Scalping was done during war so the victor had a trophy or proof of the kill. More recently, scalping has been seen in Cougar (not that Cougar) attacks. A cougar attacks its prey from behind by clawing the head, which in humans will sever the aponeurosis. Not only will this scalp the victim but will also essentially render them blind because the forehead, which is now free, will fall over the victim’s eyes. Of course, the victim will also be bleeding a lot and still has to worry about the lion. (Source)
Hey! Long time reader, first time commenter. I just got accepted into medical school and really look up to you as a role model. Do you have any advice for how I could prepare for school with my time off? Brett, age 24
Hey Brett! Thanks for the compliments but it’s really you, the readers, that inspire this blog and keep it going.
The most important thing to do is to enjoy your free time because you will never have free time again. Ever. Next, the way I prepared for medical school was by watching lots of documentaries. For instance, our professor asked a question about Munchausen syndrome by proxy the other day and I knew the answer thanks to watching a documentary about the disease. (below)
We just finished the midterm for the first half of our Brain and Behavior module and most everyone was pleased with the results. We’re still waiting to hear back on our “challenges” which should increase our scores a bit.
Our tests are taken on computers and after we finish, the computer will list all of the questions we got wrong and what the correct answers were. We are then given the chance to challenge any questions we felt were unfair or not represented well in lecture by writing out a brief defense. In general the class, as a whole, receives a few points back which pretty much serves as a curve so the majority of the class doesn’t fail (score below 70%).

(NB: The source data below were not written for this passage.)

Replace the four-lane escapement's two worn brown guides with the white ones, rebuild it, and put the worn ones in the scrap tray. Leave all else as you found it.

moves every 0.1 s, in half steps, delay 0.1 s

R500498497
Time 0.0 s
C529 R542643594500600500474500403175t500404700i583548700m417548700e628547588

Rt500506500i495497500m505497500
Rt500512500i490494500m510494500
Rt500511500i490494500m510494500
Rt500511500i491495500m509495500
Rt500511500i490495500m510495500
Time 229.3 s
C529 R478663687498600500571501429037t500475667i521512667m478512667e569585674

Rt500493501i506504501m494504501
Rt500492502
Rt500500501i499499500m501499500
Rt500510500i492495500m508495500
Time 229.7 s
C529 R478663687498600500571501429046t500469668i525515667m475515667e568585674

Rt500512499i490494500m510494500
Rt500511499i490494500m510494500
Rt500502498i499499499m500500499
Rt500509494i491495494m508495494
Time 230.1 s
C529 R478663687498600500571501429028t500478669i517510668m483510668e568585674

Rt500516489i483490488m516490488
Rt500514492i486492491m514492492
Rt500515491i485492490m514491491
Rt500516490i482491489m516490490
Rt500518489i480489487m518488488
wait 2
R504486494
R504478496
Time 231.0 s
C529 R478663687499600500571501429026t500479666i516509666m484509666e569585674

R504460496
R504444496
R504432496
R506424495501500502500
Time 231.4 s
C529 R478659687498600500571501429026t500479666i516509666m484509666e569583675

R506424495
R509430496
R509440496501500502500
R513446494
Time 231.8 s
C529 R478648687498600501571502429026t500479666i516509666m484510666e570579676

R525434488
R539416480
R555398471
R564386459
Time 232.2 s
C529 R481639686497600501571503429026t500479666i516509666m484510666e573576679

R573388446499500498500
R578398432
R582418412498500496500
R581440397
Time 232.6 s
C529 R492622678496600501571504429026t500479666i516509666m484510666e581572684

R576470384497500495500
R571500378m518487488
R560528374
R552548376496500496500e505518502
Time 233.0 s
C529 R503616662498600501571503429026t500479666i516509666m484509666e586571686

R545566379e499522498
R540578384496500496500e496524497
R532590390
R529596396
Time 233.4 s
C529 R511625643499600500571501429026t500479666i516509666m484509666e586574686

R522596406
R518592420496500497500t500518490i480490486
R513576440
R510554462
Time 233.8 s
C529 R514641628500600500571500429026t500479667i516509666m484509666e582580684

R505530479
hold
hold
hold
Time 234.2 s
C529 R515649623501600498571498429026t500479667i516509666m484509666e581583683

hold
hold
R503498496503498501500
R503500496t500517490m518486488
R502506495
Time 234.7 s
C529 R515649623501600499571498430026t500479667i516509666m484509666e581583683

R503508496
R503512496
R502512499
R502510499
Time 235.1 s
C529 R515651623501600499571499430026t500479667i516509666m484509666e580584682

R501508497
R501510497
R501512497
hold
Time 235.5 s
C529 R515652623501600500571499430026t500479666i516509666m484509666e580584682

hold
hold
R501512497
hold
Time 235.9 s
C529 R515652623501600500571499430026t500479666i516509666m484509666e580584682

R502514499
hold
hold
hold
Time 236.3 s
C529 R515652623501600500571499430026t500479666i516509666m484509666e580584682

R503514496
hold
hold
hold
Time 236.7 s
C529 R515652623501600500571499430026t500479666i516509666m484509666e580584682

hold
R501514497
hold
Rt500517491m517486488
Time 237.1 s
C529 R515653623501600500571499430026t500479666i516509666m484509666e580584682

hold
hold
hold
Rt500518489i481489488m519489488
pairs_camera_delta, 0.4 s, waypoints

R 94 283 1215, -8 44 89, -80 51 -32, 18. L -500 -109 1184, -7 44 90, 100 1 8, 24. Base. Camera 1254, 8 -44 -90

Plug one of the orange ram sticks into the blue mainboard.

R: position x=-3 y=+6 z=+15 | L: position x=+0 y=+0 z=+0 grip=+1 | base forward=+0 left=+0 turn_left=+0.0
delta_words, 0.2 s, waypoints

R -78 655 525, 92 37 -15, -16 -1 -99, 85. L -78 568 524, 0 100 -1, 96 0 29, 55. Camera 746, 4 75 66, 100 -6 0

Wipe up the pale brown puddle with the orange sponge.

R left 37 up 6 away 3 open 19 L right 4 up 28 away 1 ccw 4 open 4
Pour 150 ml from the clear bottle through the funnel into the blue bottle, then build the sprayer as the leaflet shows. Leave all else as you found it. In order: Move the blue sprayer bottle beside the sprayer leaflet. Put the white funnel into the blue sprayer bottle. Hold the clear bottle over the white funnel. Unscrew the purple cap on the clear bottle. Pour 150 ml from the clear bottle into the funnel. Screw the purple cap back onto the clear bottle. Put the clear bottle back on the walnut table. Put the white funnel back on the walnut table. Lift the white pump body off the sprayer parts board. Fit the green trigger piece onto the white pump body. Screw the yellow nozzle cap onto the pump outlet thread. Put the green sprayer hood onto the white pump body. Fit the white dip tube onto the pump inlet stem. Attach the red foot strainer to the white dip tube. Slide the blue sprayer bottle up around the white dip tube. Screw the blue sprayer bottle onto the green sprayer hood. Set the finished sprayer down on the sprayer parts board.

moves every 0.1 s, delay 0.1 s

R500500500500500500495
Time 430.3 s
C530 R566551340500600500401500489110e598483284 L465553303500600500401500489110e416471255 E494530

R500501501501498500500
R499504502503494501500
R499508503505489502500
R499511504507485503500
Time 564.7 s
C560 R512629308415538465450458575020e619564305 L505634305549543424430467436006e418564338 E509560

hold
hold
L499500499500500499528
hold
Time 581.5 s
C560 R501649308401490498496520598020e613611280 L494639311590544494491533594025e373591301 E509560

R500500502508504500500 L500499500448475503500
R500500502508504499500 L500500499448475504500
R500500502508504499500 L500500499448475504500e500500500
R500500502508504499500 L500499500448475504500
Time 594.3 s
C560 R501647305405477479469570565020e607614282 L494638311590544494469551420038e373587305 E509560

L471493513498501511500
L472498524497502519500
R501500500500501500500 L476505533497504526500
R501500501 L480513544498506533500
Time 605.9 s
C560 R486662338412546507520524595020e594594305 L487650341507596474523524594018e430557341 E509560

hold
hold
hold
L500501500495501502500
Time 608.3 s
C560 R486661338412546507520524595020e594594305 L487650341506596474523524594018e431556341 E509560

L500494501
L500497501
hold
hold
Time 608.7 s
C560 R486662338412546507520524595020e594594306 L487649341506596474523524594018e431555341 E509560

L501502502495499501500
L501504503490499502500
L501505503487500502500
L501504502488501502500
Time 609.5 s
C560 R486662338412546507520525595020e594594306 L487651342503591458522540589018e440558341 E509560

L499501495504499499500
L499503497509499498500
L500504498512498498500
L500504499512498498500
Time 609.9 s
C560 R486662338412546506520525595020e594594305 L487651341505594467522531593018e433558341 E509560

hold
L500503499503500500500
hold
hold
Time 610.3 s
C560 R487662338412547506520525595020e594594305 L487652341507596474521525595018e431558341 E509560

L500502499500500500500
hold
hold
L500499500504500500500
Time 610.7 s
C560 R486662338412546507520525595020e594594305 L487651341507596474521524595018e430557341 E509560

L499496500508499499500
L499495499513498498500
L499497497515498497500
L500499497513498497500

On this test, I considered taking our challenge system a step further. When I was confronted with a difficult question over a topic I wasn’t completely comfortable with (optics), I was tempted to write about a topic of my choice, that I’m more familiar with (zombies). Or as I like to call it, “pullin’ a Palin“.
(As a side note, my baby brother called me tonight, while I was watching the second presidential debate, to talk to me about the episode of Scare Tactics he was currently watching. Let me reiterate that my formerly politically charged and enlightened twin was watching people being chased by fake werewolves and rat monsters instead of a pivotal political debate. I’m worried that small town America has inflicted some permanent damage on him and it may already be too late.)